Tak hanya itu, keduanya pun membagikan pesan penuh semangat untuk siapa saja yang ingin terus belajar meskipun usia tak lagi muda. “Belajar itu tidak mengenal usia. Yakinlah, hal-hal baik dalam kehidupan akan menyertai bila kita terus belajar,” kata Putri.

Rinto menambahkan, “InsyaAllah bisa menjadi contoh bagi yang muda, khususnya anak-anak kami, untuk tidak menyerah oleh keadaan.”
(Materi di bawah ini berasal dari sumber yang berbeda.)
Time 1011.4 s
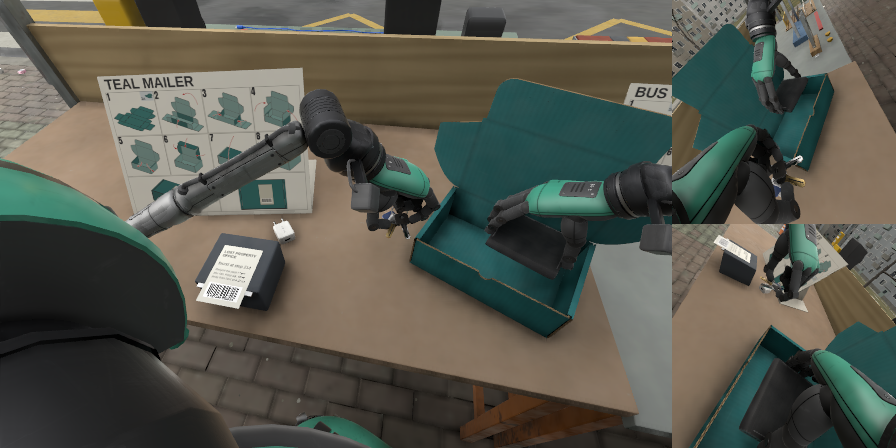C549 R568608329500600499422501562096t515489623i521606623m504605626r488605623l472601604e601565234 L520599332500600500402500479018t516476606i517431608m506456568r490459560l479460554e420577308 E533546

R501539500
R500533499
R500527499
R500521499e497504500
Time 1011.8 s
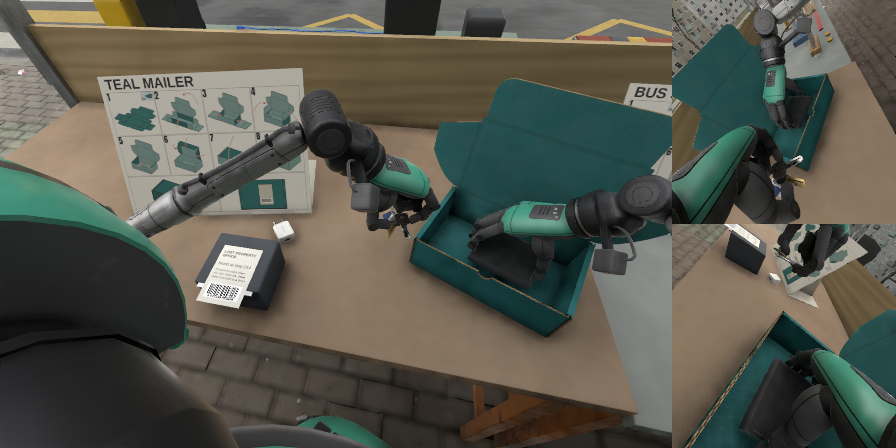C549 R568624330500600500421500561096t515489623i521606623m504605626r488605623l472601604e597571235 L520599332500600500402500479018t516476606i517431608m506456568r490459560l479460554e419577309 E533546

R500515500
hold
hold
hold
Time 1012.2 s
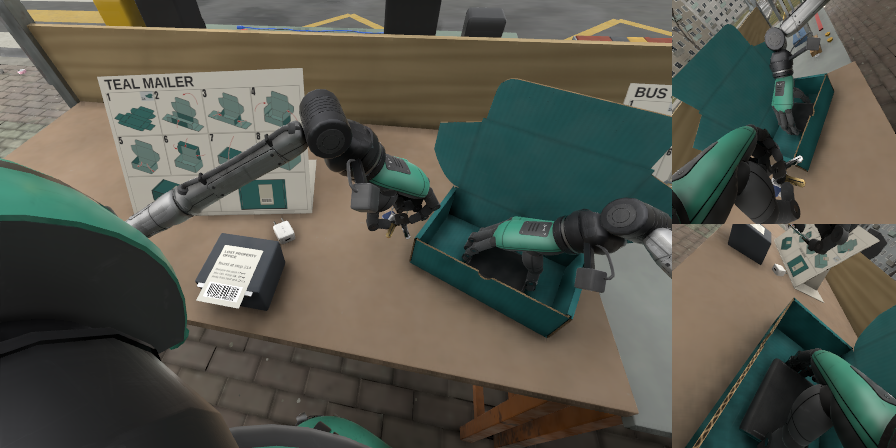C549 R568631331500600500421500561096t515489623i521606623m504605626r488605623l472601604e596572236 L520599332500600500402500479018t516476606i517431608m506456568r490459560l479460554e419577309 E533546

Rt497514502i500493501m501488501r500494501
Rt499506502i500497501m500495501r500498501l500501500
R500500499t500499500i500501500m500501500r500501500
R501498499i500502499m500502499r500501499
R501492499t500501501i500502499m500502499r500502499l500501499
Dengan semangat itu, pasangan ini menutup perjalanan studinya dengan penuh harapan: agar ilmu tidak hanya berhenti di lembar disertasi, tapi terus mengalir dalam kehidupan, memberi manfaat bagi keluarga, masyarakat, dan masa depan.

Kisah mereka membuktikan satu hal bahwa rumah tangga dan dunia akademik bukanlah dua jalan yang harus dipisahkan. Keduanya bisa tumbuh berdampingan—dengan cinta, semangat, dan visi yang satu: terus belajar, sampai akhir.